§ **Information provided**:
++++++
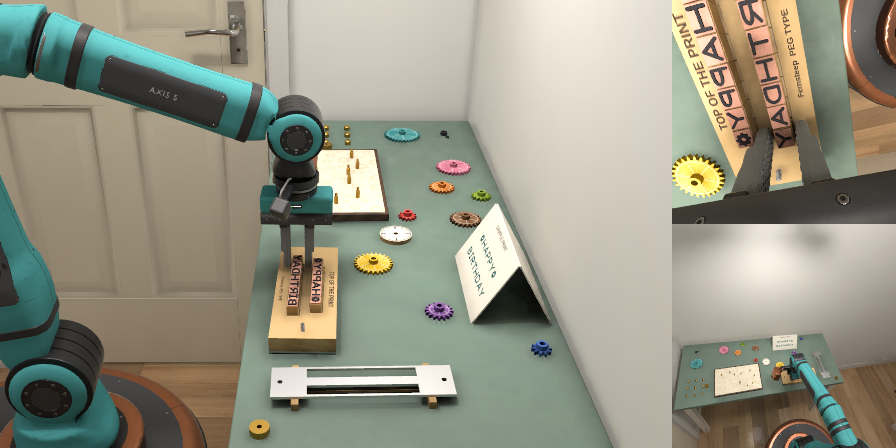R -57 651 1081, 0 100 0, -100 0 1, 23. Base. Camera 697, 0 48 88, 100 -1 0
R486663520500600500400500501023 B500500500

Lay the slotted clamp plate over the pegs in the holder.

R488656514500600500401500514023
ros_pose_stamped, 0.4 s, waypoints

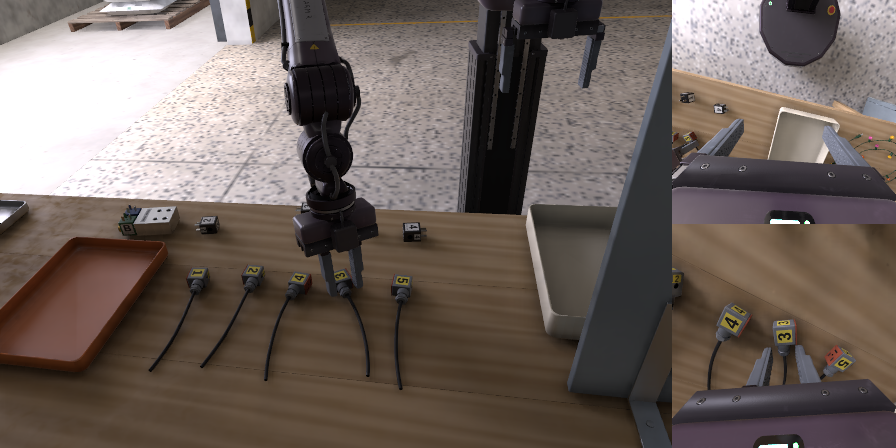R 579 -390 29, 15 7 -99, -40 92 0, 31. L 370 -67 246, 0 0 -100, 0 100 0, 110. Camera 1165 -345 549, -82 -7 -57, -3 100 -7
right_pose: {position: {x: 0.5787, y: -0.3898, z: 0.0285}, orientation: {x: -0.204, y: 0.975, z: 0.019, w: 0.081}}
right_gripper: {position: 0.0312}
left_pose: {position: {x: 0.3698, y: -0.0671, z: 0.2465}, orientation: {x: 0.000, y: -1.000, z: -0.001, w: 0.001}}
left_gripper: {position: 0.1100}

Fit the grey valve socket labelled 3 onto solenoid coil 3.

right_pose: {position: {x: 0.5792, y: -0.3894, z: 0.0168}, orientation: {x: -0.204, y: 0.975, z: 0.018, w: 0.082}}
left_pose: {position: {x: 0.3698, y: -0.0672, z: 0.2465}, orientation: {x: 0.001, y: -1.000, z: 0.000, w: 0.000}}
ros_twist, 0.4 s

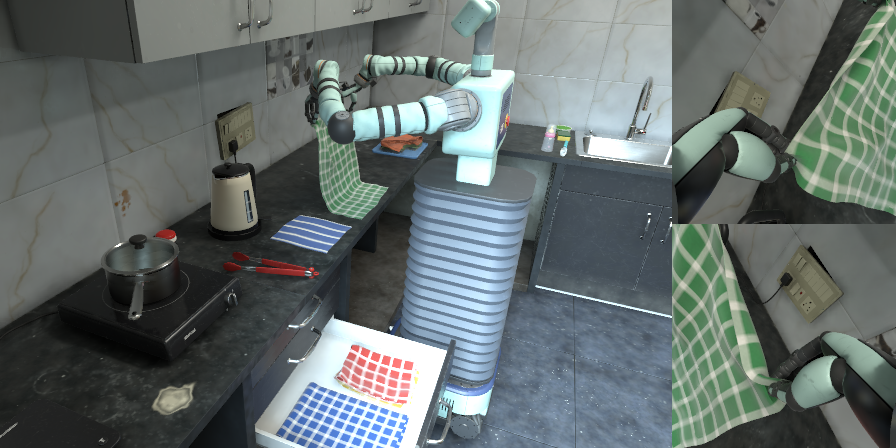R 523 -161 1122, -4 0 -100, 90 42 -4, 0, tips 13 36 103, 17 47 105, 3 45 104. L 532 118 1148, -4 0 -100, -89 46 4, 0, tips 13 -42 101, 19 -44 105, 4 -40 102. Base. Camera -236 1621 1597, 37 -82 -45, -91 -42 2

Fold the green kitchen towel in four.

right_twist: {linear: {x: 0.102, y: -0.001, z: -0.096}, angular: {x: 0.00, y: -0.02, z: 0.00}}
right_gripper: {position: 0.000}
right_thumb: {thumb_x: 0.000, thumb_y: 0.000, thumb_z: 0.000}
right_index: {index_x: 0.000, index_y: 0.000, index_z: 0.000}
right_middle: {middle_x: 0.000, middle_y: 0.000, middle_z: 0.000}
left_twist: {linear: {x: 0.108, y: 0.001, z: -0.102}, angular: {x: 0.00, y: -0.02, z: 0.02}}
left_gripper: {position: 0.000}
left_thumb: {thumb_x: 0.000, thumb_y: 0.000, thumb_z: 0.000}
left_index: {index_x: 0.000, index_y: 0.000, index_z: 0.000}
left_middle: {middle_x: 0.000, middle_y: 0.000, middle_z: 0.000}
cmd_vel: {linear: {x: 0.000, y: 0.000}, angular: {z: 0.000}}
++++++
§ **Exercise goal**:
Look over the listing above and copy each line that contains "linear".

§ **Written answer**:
right_twist: {linear: {x: 0.102, y: -0.001, z: -0.096}, angular: {x: 0.00, y: -0.02, z: 0.00}}
left_twist: {linear: {x: 0.108, y: 0.001, z: -0.102}, angular: {x: 0.00, y: -0.02, z: 0.02}}
cmd_vel: {linear: {x: 0.000, y: 0.000}, angular: {z: 0.000}}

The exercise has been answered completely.